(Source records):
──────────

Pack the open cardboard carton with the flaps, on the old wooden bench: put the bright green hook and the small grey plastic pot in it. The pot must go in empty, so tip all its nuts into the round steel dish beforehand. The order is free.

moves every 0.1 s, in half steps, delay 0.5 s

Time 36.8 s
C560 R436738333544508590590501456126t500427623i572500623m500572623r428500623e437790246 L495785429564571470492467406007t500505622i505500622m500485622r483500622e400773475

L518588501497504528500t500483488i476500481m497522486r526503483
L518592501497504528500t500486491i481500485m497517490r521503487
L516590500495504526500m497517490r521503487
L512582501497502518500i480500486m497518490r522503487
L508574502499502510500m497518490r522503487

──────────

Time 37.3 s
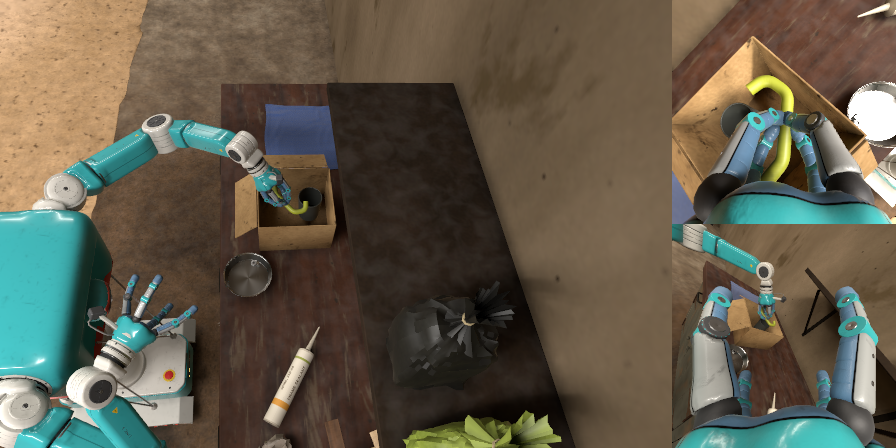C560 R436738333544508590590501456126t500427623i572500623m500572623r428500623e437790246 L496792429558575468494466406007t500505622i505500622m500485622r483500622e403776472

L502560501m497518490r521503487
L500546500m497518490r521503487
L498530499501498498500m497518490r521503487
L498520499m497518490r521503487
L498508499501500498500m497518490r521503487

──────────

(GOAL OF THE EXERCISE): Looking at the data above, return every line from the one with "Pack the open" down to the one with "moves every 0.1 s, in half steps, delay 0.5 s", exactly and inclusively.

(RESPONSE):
Pack the open cardboard carton with the flaps, on the old wooden bench: put the bright green hook and the small grey plastic pot in it. The pot must go in empty, so tip all its nuts into the round steel dish beforehand. The order is free.

moves every 0.1 s, in half steps, delay 0.5 s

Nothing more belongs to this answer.